How to monitor a build in progress — reading the build timeline, triaging clarifications, and knowing when a focus area is truly done.

Once a plan is published and the agent begins work, Penling's job shifts from spec management to progress visibility. This guide covers how to stay on top of a build without micromanaging it.

The build timeline

The build timeline is the primary view during active development. It shows:

  • Focus area status — which focus areas are to do, in progress, in review, or done
  • Active clarifications — open questions waiting for an answer
  • Recent actions — discrete tasks the agent or team members have completed
  • Checks — verification steps and their current state (passing / failing / pending)

The timeline is ordered chronologically within the current phase. Click any focus area to see its full spec, actions, checks, and history.

Tracking focus area progress

Focus areas move through four states:

StateMeaning
To doNot started — waiting for earlier dependencies to complete
In progressAgent or team is actively working on this focus area
In reviewImplementation is complete — checks being run, awaiting human review
DoneAll results verified, all checks passing

You can manually move a focus area between states. The agent also updates states automatically as it works.

Triaging clarifications

Open clarifications are surfaced prominently in the build timeline. Each one has:

  • The question raised
  • The context (what the agent was doing when it raised it)
  • The focus area it's blocking

Answer clarifications promptly — every unanswered clarification is a paused agent. To answer, click the clarification, type your response, and decide whether the answer should update the focus area spec.

Understanding deviations

When the agent implements something differently from the spec — due to a technical constraint, a discovery, or a misread — it raises a deviation. A deviation is not a failure; it's the system surfacing a decision for you to make.

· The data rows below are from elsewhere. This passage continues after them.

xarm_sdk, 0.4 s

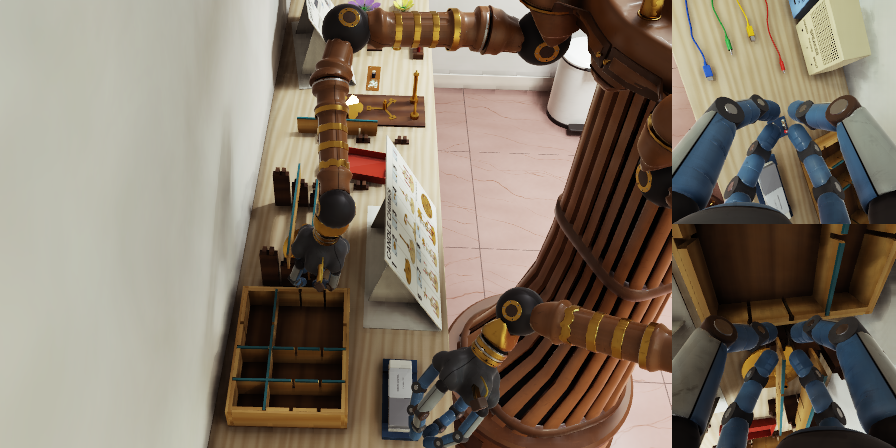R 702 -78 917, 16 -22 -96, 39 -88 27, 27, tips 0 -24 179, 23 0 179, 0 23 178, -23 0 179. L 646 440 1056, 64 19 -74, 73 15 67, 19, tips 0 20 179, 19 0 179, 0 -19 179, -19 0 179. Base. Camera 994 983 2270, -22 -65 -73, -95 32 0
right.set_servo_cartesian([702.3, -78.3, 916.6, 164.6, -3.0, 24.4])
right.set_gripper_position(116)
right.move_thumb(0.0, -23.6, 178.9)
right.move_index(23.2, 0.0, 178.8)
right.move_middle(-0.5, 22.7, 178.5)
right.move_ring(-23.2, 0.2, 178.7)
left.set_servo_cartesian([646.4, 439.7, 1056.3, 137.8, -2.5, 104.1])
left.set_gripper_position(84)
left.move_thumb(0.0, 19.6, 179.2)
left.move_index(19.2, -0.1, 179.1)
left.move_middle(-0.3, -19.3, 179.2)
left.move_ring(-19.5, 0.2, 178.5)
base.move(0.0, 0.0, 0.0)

For each deviation, you have three options:

  • Accept — the change is correct; update the spec to match
  • Revert — the implementation should match the original spec; the agent will redo the work
  • Defer — note the deviation and decide later (not recommended for long)

Knowing when a focus area is done

A focus area is done when all of its results are verifiably met. In Penling, this means:

  • All checks linked to result statements are passing
  • No open clarifications against this focus area
  • No unaccepted deviations

When these conditions are met, Penling suggests marking the focus area done. You can override this and mark it done manually, but the checks give you confidence that "done" means done.

End of build

When all focus areas in the final phase are done, Penling prompts you to mark the initiative complete. This archives the build view, preserves the full history, and moves the initiative to the completed state.